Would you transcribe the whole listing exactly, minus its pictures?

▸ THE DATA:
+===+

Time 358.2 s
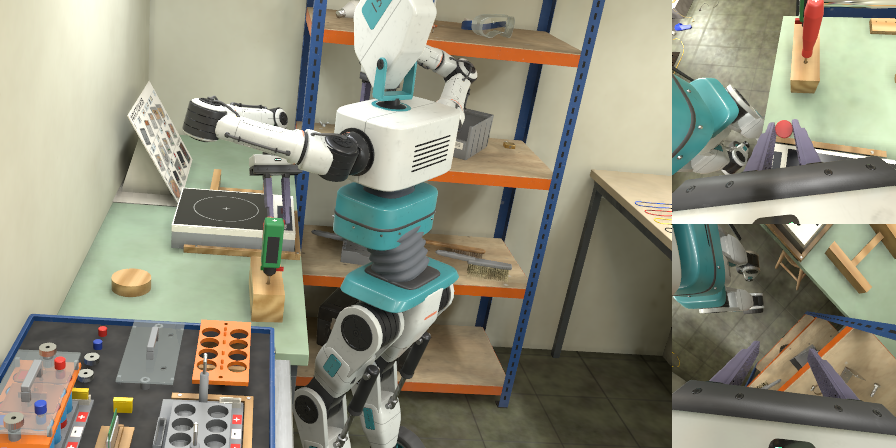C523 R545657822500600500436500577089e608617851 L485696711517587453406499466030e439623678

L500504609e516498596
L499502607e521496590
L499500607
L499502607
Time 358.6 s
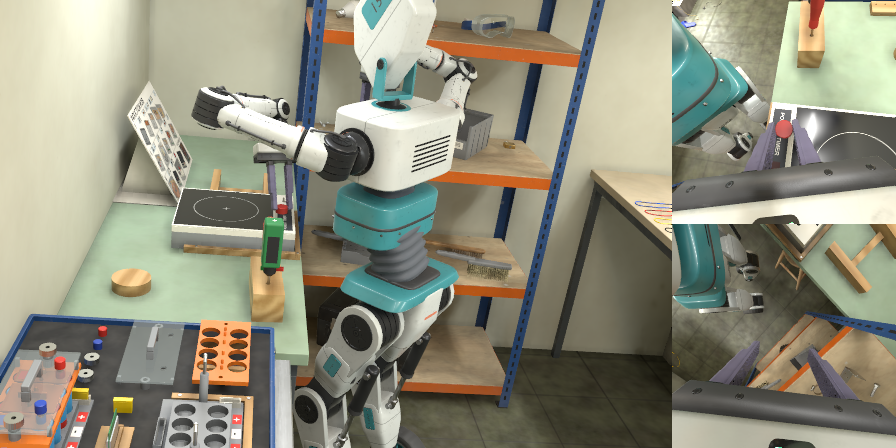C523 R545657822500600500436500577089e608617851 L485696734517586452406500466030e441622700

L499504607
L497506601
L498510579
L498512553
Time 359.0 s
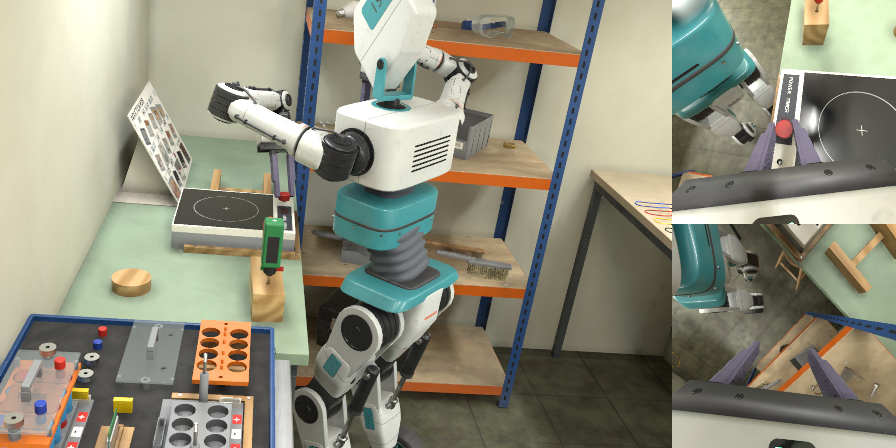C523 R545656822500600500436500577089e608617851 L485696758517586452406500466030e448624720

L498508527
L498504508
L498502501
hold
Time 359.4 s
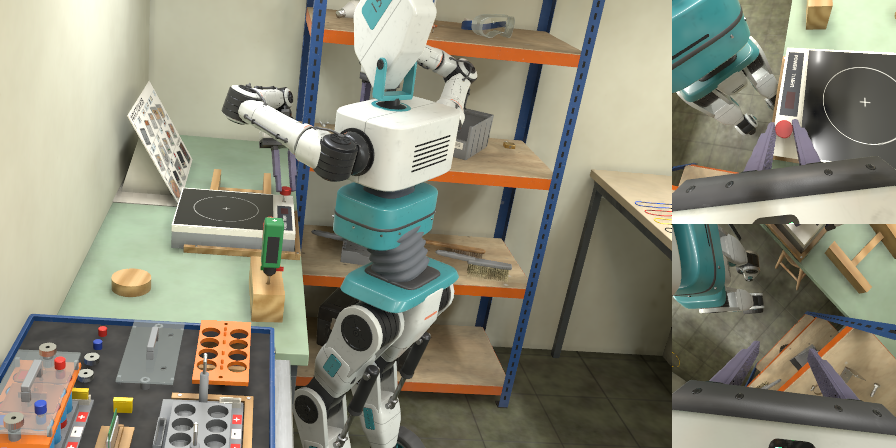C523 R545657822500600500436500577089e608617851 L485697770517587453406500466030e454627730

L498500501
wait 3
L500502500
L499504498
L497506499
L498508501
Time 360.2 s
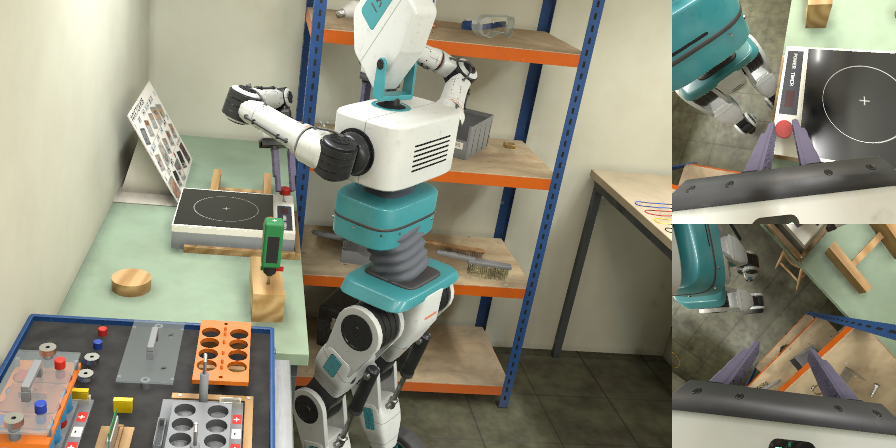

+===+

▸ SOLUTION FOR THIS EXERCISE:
Time 358.2 s
C523 R545657822500600500436500577089e608617851 L485696711517587453406499466030e439623678

L500504609e516498596
L499502607e521496590
L499500607
L499502607
Time 358.6 s
C523 R545657822500600500436500577089e608617851 L485696734517586452406500466030e441622700

L499504607
L497506601
L498510579
L498512553
Time 359.0 s
C523 R545656822500600500436500577089e608617851 L485696758517586452406500466030e448624720

L498508527
L498504508
L498502501
hold
Time 359.4 s
C523 R545657822500600500436500577089e608617851 L485697770517587453406500466030e454627730

L498500501
wait 3
L500502500
L499504498
L497506499
L498508501
Time 360.2 s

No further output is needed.